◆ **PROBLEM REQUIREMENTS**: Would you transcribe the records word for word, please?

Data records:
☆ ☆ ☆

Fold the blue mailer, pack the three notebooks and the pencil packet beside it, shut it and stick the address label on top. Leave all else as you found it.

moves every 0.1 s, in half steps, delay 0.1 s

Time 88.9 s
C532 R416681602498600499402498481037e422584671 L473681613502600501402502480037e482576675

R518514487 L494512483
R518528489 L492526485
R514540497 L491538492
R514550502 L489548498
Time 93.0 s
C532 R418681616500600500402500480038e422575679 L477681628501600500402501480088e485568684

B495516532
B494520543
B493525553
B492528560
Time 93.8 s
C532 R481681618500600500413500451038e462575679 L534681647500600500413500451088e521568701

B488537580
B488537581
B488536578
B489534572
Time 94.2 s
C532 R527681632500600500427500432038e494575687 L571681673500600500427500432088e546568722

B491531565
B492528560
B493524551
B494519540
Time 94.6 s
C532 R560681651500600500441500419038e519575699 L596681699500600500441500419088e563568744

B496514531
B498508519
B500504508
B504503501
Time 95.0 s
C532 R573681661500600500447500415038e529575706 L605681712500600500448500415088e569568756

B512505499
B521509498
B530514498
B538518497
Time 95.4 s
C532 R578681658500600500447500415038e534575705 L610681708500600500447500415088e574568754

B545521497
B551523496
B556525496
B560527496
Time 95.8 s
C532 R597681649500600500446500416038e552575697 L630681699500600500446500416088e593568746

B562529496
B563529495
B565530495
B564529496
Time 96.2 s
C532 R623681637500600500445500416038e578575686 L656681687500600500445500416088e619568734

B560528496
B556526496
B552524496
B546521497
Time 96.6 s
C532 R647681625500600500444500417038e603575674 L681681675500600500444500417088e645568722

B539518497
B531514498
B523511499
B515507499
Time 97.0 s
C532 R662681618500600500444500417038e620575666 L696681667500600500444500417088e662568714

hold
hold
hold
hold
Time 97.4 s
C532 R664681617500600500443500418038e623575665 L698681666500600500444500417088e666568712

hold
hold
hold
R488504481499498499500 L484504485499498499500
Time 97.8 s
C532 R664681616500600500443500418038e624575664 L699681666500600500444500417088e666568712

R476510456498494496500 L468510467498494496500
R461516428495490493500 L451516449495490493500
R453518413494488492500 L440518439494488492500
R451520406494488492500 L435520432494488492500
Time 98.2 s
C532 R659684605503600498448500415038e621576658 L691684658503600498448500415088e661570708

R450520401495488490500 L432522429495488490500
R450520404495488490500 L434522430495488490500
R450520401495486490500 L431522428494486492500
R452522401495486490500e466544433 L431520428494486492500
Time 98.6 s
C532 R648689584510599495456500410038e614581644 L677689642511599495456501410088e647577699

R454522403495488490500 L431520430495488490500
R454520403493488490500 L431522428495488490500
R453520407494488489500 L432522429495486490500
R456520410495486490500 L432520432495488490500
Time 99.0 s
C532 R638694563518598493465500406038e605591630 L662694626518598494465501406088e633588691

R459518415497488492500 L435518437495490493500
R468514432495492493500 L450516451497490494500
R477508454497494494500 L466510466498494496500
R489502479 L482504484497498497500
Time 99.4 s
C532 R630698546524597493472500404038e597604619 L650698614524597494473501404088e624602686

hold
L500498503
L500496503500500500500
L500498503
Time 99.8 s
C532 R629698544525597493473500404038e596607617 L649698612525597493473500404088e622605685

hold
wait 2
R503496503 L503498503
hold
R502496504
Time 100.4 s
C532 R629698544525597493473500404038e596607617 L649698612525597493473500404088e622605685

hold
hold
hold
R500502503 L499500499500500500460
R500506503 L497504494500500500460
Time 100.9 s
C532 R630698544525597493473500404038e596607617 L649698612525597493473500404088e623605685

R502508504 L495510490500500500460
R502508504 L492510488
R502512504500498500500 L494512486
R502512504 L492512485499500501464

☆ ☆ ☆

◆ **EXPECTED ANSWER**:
Fold the blue mailer, pack the three notebooks and the pencil packet beside it, shut it and stick the address label on top. Leave all else as you found it.

moves every 0.1 s, in half steps, delay 0.1 s

Time 88.9 s
C532 R416681602498600499402498481037e422584671 L473681613502600501402502480037e482576675

R518514487 L494512483
R518528489 L492526485
R514540497 L491538492
R514550502 L489548498
Time 93.0 s
C532 R418681616500600500402500480038e422575679 L477681628501600500402501480088e485568684

B495516532
B494520543
B493525553
B492528560
Time 93.8 s
C532 R481681618500600500413500451038e462575679 L534681647500600500413500451088e521568701

B488537580
B488537581
B488536578
B489534572
Time 94.2 s
C532 R527681632500600500427500432038e494575687 L571681673500600500427500432088e546568722

B491531565
B492528560
B493524551
B494519540
Time 94.6 s
C532 R560681651500600500441500419038e519575699 L596681699500600500441500419088e563568744

B496514531
B498508519
B500504508
B504503501
Time 95.0 s
C532 R573681661500600500447500415038e529575706 L605681712500600500448500415088e569568756

B512505499
B521509498
B530514498
B538518497
Time 95.4 s
C532 R578681658500600500447500415038e534575705 L610681708500600500447500415088e574568754

B545521497
B551523496
B556525496
B560527496
Time 95.8 s
C532 R597681649500600500446500416038e552575697 L630681699500600500446500416088e593568746

B562529496
B563529495
B565530495
B564529496
Time 96.2 s
C532 R623681637500600500445500416038e578575686 L656681687500600500445500416088e619568734

B560528496
B556526496
B552524496
B546521497
Time 96.6 s
C532 R647681625500600500444500417038e603575674 L681681675500600500444500417088e645568722

B539518497
B531514498
B523511499
B515507499
Time 97.0 s
C532 R662681618500600500444500417038e620575666 L696681667500600500444500417088e662568714

hold
hold
hold
hold
Time 97.4 s
C532 R664681617500600500443500418038e623575665 L698681666500600500444500417088e666568712

hold
hold
hold
R488504481499498499500 L484504485499498499500
Time 97.8 s
C532 R664681616500600500443500418038e624575664 L699681666500600500444500417088e666568712

R476510456498494496500 L468510467498494496500
R461516428495490493500 L451516449495490493500
R453518413494488492500 L440518439494488492500
R451520406494488492500 L435520432494488492500
Time 98.2 s
C532 R659684605503600498448500415038e621576658 L691684658503600498448500415088e661570708

R450520401495488490500 L432522429495488490500
R450520404495488490500 L434522430495488490500
R450520401495486490500 L431522428494486492500
R452522401495486490500e466544433 L431520428494486492500
Time 98.6 s
C532 R648689584510599495456500410038e614581644 L677689642511599495456501410088e647577699

R454522403495488490500 L431520430495488490500
R454520403493488490500 L431522428495488490500
R453520407494488489500 L432522429495486490500
R456520410495486490500 L432520432495488490500
Time 99.0 s
C532 R638694563518598493465500406038e605591630 L662694626518598494465501406088e633588691

R459518415497488492500 L435518437495490493500
R468514432495492493500 L450516451497490494500
R477508454497494494500 L466510466498494496500
R489502479 L482504484497498497500
Time 99.4 s
C532 R630698546524597493472500404038e597604619 L650698614524597494473501404088e624602686

hold
L500498503
L500496503500500500500
L500498503
Time 99.8 s
C532 R629698544525597493473500404038e596607617 L649698612525597493473500404088e622605685

hold
wait 2
R503496503 L503498503
hold
R502496504
Time 100.4 s
C532 R629698544525597493473500404038e596607617 L649698612525597493473500404088e622605685

hold
hold
hold
R500502503 L499500499500500500460
R500506503 L497504494500500500460
Time 100.9 s
C532 R630698544525597493473500404038e596607617 L649698612525597493473500404088e623605685

R502508504 L495510490500500500460
R502508504 L492510488
R502512504500498500500 L494512486
R502512504 L492512485499500501464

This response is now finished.